THE EMBODIMENTS OF THE INVENTION IN WHICH AN EXCLUSIVE
PROPERTY OR PRIVILEGE IS CLAIMED ARE DEFINED AS FOLLOWS:

1. A frustoconical venturi cone connectable to a breech adapter at the small diameter end thereof and for use in a lightweight weapon system subjected to high transient internal pressures and temperatures on firing, comprising a cured resin-treated multi-filament fibre material which has been provided in a plurality of super-imposed layers along the length of said cone whereby at least the innermost layer of said material is adapted to resist hot gas erosion on firing and the remaining layers comprise a tow of said material helically-wound at an helix angle selected to provide adequate axial and hoop strengths for resisting axial thrust and hoop loads produced on firing.

2. The venturi cone of claim 1 wherein said material comprises an epoxy resin-carbon fibre composite.

3 The venturi cone of claim 1 wherein said material comprises an epoxy resin-Kevlar (Trademark) composite.

4. The venturi cone of claim 1, 2 or 3 wherein at least said innermost layer comprises a fabric formed of refractory fibre material.

5. The venturi cone of claim 1, 2 or 3 wherein at least said innermost layer comprises a fabric formed of carbon fibre material.

6. The venturi cone of claim 1, 2 or 3 wherein at least said innermost layer comprises a fabric formed of silicon-carbide fibre material.

7. The venturi cone of claim 1, 2 or 3 wherein at least said innermost layer comprises a fabric formed of ceramic fibre material.

8. The venturi cone of claim 1, 2 or 3 wherein said innermost layer comprises a tape of longitudinally extending carbon filaments embedded in an epoxy resin matrix, said tape having been hoop-wound at approximately 90° to the venturi cone axis.

9. The venturi cone of claim 1, 2 or 3 wherein said helix angle lies in the range of 70° to 90° to the venturi cone axis.

10. The venturi cone of claim 1, 2 or 3 wherein said helix angle is approximately 76.5° adjacent the small diameter end of the venturi cone and is approximately 90° at the large diameter end.

11. The venturi cone of claim 1, 2 or 3 wherein said helix angle averages about 80° to the venturi cone axis.

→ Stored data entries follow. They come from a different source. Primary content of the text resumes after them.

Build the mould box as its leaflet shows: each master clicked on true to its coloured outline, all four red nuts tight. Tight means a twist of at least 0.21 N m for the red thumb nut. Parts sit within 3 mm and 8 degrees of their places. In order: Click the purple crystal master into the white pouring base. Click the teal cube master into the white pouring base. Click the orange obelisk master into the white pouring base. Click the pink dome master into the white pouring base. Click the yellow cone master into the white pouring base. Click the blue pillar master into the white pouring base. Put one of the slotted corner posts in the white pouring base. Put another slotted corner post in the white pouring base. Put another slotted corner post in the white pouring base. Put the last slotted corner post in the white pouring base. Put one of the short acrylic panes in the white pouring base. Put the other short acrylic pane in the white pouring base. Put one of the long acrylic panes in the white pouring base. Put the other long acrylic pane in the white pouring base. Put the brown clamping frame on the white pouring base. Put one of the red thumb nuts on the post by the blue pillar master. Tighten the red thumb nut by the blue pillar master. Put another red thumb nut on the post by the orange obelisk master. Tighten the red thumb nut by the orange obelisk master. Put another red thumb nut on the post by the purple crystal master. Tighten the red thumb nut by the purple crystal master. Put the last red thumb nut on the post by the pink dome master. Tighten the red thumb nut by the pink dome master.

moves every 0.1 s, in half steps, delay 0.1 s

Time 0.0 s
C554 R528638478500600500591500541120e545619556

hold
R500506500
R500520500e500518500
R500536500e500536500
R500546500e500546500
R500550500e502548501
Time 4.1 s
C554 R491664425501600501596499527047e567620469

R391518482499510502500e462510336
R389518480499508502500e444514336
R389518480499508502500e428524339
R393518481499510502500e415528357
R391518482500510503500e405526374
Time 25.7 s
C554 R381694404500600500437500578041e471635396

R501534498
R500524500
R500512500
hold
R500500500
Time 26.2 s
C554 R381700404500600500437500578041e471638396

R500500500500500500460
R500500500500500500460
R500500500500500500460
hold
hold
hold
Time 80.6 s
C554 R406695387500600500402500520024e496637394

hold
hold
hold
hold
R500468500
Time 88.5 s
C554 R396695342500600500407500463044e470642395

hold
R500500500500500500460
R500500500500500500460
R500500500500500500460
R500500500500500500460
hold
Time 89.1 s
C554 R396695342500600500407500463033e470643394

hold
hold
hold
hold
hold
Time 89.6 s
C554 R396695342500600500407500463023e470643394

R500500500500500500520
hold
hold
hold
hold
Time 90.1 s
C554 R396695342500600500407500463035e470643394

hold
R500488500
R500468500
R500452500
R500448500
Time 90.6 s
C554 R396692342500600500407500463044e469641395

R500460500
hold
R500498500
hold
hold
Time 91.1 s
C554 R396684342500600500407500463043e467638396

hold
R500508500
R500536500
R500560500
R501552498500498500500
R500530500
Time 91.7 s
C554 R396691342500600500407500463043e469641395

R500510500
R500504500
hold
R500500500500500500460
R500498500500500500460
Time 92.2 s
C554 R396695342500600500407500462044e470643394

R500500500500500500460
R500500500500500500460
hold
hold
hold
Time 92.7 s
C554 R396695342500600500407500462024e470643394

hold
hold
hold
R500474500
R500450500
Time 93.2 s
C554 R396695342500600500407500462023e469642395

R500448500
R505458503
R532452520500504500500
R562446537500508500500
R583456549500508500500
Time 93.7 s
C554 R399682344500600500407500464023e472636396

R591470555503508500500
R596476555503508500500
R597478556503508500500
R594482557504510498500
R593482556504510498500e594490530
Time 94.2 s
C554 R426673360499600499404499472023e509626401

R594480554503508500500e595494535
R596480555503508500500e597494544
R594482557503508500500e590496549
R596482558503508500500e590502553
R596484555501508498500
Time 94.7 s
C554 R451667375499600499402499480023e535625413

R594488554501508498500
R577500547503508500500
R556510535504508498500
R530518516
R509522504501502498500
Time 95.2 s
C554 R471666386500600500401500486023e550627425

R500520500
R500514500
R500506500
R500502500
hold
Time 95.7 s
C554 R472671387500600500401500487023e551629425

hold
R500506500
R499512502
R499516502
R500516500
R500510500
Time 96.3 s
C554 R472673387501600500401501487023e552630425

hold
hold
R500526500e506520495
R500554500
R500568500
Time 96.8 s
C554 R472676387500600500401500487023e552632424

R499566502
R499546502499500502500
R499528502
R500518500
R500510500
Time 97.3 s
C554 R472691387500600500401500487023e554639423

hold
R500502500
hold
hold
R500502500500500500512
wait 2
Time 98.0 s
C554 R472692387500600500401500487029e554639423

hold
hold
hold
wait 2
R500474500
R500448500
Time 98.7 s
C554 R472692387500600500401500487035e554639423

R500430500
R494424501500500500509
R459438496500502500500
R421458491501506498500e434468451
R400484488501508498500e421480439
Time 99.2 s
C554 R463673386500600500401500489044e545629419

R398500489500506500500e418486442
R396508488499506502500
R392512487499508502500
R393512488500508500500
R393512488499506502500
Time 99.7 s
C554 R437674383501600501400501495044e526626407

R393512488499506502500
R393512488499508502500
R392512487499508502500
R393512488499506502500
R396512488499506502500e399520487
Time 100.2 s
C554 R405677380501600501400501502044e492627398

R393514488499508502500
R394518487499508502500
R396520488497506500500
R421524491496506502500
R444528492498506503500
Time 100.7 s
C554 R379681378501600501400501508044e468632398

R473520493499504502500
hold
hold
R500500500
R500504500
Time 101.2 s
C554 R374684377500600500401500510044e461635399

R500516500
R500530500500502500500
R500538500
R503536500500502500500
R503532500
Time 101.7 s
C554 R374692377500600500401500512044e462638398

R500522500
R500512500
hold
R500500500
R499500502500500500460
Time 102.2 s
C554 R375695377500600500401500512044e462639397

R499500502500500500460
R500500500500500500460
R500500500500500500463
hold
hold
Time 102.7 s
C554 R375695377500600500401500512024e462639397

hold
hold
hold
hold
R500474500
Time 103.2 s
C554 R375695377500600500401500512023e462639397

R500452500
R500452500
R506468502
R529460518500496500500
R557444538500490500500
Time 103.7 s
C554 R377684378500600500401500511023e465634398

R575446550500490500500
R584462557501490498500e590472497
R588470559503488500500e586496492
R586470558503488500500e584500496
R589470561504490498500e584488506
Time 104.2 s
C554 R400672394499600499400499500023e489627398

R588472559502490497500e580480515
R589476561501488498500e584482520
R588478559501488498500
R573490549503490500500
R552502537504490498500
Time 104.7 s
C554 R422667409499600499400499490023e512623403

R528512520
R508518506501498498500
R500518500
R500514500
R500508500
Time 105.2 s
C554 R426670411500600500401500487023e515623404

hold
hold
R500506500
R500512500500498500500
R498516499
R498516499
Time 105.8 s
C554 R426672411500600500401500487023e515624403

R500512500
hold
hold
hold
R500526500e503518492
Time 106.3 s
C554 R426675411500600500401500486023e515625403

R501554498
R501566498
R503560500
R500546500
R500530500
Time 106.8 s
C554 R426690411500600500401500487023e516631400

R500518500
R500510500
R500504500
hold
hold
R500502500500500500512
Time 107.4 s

12. The venturi cone of claim 1, 2 or 3 including a plurality of internal threads at the small diameter end for threaded connection to said breech adapter.

13. A method of producing a venturi cone for a lightweight weapon system subjected to high transient internal pressures and temperatures on firing, comprising the steps of:
(a) preparing a resin-treated multifilament fibre material;
(b) winding said material on a mandrel configured to the internal configuration of said venturi cone to create initially at least one layer of said material configured to resist hot gas erosion on firing, and subsequently, a plurality of layers of a tow of said material helically wound about the at least one layer at a helix angle selected to provide adequate axial and hoop strengths in the resulting cone for resisting axial thrust and hoop loads produced on firing;
(c) curing said superimposed layers of material; and (d) removing said cured venturi cone from said mandrel.

14. The method of claim 13 wherein said material comprises an epoxy resin-carbon fibre composite.

15. The method of claim 13 wherein said material comprises an epoxy resin-Kevlar (Trademark) composite.

16. The method of claim 13, 14 or 15 wherein said gas erosion resisting layer comprises a fabric formed of refractory fibre material.

17. The method of claim 13, 14 or 15 wherein said gas erosion resisting layer comprises a fabric formed of carbon fibre material.

18. The method of claim 13, 14 or 15 wherein said gas erosion resisting layer comprises a fabric formed of silicon-carbide material.

19. The method of claim 13, 14 or 15 wherein said gas erosion resisting layer comprises a fabric formed of ceramic fibre material.

20. The method of claim 13, 14 or 15 wherein said gas erosion resisting layer comprises a tape of longitudinally extending carbon filaments embedded in an epoxy matrix.

21. The method of claim 13, 14 or 15 wherein said helix angle is in the range of 70° to 90° to the axis of the venturi cone.

22. The method of claim 13, 14 or 15 wherein said helix angle ranges from about 76.5° adjacent the small diameter end thereof to about 90° adjacent the large diameter end thereof.

23. The method of claim 13, 14 or 15 wherein said helix angle averages about 80° to the venturi cone axis.

24. The method of claim 13, wherein step (a) includes the steps of winding a tow of multi-filament carbon-fibre material on said spool, positioning said spool adjacent a winding machine adapted to perform step (b), and passing said tow through epoxy-resin applying means as it is fed from said spool to said machine.

25. The method of claim 13 or 14 including the step of maintaining said tow under a tension of approximately 8 lbs.
as it is wound on said mandrel.

26. The method of claim 18, 14 or 15 including the step machining a plurality of internal threads in the inner surface of said venturi cone adjacent the small diameter end thereof for connection to a breech portion of said weapon system.